Après, couverts de sueur, on s'assoit sous sa douche, l'eau nous tombant dessus à flots. Respirations saccadées, ecchymoses sur la peau, ses mains sont rouges et les miennes me démangent. Je glisse mes doigts sur sa cuisse mouillée, il me les retire sans un mot.

Autre pause clope. Fumée envoutante. Paris enfumé.

Il me dessine sur une de ses feuilles éparpillées sur son bureau qui pue le sexe. Je me demande s'il a couché avec la pouffiasse ici, sur ses feuilles un peu abimées. Si elle a crié, si elle l'aime, si elle sait qu'il me touche avec une passion qu'elle ne rencontrera jamais.

A midi il me fait des pâtes.
A midi trente il me touche avec une lenteur tortionnaire.
A treize heures je suis sous lui, sur son bureau. Mon dessin se déchire sous nos mouvements.
A treize heures trente nous continuons sous la douche. Il me laisse le toucher.
A quatorze heures on fume. La nicotine est amère.

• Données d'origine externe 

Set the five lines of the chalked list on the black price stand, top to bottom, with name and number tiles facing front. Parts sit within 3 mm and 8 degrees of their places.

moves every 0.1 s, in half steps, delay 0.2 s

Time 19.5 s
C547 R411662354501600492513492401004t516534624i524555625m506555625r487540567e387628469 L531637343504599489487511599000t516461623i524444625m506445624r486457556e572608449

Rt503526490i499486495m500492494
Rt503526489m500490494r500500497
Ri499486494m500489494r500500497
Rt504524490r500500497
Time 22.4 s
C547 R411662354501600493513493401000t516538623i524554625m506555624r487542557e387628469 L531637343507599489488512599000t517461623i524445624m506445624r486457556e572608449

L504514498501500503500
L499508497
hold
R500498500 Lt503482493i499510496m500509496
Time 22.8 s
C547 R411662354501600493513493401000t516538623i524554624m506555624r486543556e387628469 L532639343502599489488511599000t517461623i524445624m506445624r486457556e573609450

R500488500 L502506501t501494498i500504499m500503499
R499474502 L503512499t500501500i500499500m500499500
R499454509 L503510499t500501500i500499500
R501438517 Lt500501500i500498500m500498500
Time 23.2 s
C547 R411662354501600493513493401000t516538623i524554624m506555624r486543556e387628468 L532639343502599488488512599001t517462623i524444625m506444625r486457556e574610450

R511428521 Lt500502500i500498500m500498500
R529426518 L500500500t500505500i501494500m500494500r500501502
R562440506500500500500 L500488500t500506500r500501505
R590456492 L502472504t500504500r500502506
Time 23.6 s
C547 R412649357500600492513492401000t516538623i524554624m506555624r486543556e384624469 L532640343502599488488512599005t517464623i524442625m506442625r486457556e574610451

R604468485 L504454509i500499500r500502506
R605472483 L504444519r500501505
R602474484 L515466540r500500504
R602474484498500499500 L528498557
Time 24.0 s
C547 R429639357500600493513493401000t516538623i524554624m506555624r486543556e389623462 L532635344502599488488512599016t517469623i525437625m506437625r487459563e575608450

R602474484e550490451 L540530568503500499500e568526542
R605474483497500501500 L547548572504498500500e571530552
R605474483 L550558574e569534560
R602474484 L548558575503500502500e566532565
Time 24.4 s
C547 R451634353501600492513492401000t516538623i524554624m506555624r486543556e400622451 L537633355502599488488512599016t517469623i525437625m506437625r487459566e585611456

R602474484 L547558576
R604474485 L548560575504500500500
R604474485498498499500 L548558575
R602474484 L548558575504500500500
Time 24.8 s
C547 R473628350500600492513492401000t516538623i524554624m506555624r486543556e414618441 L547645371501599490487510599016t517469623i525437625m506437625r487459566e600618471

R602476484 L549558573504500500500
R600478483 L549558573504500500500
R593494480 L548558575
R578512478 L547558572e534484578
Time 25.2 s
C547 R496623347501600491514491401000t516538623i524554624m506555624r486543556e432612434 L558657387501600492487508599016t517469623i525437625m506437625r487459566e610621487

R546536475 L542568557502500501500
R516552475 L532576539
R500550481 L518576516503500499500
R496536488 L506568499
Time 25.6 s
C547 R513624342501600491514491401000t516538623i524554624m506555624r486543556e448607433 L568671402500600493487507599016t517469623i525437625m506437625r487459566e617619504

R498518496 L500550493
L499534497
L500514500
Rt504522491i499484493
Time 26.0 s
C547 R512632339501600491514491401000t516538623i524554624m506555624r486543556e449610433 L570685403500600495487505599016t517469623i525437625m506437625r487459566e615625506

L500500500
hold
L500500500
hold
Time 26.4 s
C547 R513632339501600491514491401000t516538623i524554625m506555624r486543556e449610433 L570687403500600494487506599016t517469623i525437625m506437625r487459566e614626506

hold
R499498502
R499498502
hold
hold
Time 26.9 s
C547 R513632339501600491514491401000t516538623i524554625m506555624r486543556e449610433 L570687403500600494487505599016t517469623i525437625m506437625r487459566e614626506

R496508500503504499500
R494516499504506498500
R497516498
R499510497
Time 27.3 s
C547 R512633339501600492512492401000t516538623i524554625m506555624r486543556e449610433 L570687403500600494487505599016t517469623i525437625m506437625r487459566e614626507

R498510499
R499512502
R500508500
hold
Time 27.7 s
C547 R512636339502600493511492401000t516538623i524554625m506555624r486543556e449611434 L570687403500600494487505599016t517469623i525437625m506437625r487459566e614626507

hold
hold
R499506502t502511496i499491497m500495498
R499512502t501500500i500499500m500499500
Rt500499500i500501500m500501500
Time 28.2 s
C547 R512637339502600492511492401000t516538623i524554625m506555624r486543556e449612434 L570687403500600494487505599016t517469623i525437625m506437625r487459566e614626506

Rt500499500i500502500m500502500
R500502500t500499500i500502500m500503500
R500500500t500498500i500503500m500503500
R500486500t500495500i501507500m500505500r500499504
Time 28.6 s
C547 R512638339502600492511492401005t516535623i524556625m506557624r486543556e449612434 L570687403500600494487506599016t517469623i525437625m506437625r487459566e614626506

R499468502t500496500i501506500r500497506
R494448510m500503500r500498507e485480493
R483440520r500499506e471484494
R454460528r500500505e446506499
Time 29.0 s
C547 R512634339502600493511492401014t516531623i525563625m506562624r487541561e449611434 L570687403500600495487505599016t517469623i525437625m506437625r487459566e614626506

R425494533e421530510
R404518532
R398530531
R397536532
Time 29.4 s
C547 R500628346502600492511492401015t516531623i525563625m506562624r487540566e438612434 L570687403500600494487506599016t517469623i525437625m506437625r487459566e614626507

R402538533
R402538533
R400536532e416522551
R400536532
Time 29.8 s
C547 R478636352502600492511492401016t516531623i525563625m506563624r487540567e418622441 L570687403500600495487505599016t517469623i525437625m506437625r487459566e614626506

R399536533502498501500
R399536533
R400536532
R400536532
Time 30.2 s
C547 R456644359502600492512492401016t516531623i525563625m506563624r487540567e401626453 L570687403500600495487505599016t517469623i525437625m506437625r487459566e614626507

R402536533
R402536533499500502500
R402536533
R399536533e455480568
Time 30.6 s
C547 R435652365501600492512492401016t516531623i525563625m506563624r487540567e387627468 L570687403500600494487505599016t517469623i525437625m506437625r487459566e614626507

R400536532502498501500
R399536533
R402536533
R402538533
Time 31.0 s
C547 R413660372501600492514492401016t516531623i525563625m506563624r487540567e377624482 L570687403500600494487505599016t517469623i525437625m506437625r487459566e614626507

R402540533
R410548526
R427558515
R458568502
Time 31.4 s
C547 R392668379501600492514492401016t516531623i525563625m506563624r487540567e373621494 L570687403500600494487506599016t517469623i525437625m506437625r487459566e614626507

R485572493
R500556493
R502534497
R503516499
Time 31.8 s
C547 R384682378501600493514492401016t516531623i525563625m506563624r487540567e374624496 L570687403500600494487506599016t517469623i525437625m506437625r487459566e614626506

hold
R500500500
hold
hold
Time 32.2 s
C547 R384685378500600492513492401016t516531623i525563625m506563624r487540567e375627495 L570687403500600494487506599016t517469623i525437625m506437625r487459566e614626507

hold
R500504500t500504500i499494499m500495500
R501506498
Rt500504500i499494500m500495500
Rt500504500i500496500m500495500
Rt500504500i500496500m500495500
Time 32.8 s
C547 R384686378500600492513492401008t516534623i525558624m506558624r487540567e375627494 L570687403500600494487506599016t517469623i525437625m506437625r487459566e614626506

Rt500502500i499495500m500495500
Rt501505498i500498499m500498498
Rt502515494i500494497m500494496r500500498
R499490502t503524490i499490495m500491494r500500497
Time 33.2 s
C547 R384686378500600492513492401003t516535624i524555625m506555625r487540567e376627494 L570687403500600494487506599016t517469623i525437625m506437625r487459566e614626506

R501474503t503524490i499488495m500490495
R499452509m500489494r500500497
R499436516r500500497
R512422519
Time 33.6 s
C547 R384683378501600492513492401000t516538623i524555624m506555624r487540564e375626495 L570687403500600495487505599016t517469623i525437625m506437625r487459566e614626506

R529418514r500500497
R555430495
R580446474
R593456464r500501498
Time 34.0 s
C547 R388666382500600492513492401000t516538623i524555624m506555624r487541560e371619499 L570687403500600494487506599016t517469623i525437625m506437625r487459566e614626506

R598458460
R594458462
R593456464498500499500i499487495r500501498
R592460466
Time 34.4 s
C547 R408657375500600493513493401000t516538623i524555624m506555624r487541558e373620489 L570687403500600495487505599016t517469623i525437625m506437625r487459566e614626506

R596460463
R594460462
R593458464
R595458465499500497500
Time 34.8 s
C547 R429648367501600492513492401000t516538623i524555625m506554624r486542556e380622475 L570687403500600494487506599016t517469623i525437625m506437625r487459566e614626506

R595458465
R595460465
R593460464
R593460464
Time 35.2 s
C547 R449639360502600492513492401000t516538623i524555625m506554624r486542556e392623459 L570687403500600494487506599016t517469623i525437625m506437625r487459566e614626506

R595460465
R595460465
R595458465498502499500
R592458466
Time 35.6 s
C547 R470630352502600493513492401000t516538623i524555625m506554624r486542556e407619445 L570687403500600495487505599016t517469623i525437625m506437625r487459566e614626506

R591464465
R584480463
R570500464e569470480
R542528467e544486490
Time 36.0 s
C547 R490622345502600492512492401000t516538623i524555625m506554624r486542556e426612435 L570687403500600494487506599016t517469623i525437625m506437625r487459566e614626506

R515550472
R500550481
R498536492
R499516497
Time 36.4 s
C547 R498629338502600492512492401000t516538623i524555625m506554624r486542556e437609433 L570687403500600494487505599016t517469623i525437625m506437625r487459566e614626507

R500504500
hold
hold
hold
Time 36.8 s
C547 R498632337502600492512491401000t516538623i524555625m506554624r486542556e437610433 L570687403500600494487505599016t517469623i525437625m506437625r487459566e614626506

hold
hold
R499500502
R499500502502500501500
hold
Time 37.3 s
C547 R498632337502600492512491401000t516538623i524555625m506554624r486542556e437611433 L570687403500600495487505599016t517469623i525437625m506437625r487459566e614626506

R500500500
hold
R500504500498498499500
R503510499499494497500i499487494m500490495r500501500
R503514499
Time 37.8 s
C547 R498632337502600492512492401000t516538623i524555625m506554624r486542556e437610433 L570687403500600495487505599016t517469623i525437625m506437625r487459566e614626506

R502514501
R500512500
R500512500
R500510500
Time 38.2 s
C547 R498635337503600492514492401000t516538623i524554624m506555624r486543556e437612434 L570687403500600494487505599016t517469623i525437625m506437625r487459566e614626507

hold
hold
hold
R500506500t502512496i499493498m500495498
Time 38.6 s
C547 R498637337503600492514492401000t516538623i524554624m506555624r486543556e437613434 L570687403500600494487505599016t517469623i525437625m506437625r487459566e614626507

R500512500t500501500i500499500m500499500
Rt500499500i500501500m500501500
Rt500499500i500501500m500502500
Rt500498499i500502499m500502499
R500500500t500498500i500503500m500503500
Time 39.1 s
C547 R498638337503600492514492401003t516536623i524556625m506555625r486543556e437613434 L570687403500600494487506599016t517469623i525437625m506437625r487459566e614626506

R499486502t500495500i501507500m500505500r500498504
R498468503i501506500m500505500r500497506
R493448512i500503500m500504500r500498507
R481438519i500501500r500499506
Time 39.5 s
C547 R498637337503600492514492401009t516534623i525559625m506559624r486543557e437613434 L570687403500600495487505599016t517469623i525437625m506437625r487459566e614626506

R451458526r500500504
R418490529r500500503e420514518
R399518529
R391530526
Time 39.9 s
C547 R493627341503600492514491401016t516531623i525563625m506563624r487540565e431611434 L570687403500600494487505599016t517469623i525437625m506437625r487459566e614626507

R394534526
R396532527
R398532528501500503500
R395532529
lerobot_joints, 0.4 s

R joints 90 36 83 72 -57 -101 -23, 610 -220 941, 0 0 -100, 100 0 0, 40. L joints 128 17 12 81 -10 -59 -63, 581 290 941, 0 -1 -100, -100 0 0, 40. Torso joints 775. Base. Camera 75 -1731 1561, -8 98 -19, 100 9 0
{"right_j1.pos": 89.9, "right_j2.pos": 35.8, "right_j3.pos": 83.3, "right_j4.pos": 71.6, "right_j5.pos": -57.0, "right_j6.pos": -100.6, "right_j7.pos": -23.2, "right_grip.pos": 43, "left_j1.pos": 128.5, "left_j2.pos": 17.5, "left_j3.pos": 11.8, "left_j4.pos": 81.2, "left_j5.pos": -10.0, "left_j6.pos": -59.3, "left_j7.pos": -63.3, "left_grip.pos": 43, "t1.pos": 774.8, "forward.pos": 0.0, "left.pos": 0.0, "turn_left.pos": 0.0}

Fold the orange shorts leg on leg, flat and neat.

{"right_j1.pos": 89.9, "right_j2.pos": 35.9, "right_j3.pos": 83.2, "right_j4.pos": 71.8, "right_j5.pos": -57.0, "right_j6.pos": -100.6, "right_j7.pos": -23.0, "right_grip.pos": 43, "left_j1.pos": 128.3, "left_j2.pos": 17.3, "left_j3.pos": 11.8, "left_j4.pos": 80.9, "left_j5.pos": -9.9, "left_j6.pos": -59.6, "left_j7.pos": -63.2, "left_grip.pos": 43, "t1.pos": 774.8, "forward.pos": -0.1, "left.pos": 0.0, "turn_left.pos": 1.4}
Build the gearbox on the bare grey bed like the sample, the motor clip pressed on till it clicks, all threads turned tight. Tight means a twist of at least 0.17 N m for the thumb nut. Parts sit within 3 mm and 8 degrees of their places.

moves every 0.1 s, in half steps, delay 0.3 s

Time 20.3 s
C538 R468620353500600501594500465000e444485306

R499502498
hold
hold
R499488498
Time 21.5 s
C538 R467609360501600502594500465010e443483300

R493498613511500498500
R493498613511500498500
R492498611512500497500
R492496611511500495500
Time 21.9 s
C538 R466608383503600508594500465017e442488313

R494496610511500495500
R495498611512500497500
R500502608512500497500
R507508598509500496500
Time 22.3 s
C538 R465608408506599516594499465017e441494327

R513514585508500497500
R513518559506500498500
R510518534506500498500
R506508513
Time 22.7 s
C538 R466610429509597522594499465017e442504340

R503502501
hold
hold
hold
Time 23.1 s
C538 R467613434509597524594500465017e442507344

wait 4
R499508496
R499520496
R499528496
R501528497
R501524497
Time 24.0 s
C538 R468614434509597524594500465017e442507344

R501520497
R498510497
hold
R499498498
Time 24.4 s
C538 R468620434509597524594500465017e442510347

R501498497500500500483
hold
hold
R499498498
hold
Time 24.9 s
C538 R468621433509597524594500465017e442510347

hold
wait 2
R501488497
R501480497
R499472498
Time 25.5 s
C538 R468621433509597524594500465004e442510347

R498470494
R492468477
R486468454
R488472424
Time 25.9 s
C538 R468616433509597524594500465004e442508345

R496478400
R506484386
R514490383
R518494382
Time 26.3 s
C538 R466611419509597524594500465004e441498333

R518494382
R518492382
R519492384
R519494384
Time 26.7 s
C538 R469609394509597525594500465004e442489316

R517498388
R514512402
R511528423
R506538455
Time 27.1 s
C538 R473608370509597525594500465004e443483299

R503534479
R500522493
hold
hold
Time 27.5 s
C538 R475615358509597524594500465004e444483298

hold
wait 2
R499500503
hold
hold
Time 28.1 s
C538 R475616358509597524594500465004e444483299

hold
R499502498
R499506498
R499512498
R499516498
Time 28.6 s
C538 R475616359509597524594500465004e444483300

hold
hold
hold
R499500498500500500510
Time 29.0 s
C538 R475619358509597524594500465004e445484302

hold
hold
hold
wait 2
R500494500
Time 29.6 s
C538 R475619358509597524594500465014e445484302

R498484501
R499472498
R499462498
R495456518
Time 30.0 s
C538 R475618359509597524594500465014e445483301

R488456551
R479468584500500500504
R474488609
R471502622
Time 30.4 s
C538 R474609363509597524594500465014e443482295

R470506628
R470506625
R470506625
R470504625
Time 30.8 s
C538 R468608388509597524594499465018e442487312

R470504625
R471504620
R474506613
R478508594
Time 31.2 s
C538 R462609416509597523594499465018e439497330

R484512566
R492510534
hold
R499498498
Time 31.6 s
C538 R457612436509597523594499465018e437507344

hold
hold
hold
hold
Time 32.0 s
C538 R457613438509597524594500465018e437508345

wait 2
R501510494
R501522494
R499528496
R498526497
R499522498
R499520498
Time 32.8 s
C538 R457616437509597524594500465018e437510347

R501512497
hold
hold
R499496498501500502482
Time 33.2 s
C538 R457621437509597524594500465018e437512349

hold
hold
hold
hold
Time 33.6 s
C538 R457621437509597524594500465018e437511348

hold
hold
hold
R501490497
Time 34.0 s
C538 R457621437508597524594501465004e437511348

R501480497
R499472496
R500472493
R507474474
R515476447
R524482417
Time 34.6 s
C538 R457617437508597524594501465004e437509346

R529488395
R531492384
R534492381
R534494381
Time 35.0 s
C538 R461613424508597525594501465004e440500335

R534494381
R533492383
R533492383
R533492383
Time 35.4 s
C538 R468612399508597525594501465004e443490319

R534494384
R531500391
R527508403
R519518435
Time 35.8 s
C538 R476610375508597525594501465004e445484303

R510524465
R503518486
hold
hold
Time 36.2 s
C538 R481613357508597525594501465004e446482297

A quatorze heures trente on boit. On finit une bouteille à nous deux.
A quinze heures, délirant, je le plaque contre un mur et je lui murmure ma haine, tout en lui arrachant le t-shirt d'Hector qu'il a maculé de sueur.
A seize heures, on fume encore. On a fini son paquet de clopes.
A dix-sept heures, je suis emmêlé dans ses draps imbibés de moi.
A dix-huit heures, il me conduit devant chez moi. Il m'embrasse dans la voiture, mordant légèrement ma lèvre inférieure. Il tripote le bord de mon t-shirt. Sa main me brûle
A dix-huit heures trente, il est en train de m'embrasser contre la porte de mon appartement. Je brûle, je brûle, je le fais partir avant qu'Hector arrive, les lèvres encore gonflées.
A dix-neuf heures, quand il arrive, je suis sous la douche, brûlé par l'eau bouillante. J'ai effacé toutes traces de mes péchés.

Hector me touche, ce soir là, dans un noir complet. Nos lèvres se rencontrent avec amertume, et, encore alcoolisé, je l'embrasse avec une fougue décuplé. Je l'entends perdre toutes barrières, je l'entends se délier, je lui montre la passion qu'il n'a jamais eut le loisir de goûter. Je lui montre la violence amoureuse dont je sais faire preuve.

A minuit, je l'entends enfin s'assoupir.

A une heure, je quitte l'appartement pour le retrouver. Il est devant ma porte, dans le t-shirt brioché, et ses lèvres esquissent un sourire carnassier.

Il m'emmène à son appartement, là où il me rend fou à lier.

A trois heures, je rentre chez moi, tremblant, le coeur au creux de la gorge, le corps meurtri, empli d'alcool et de fumée.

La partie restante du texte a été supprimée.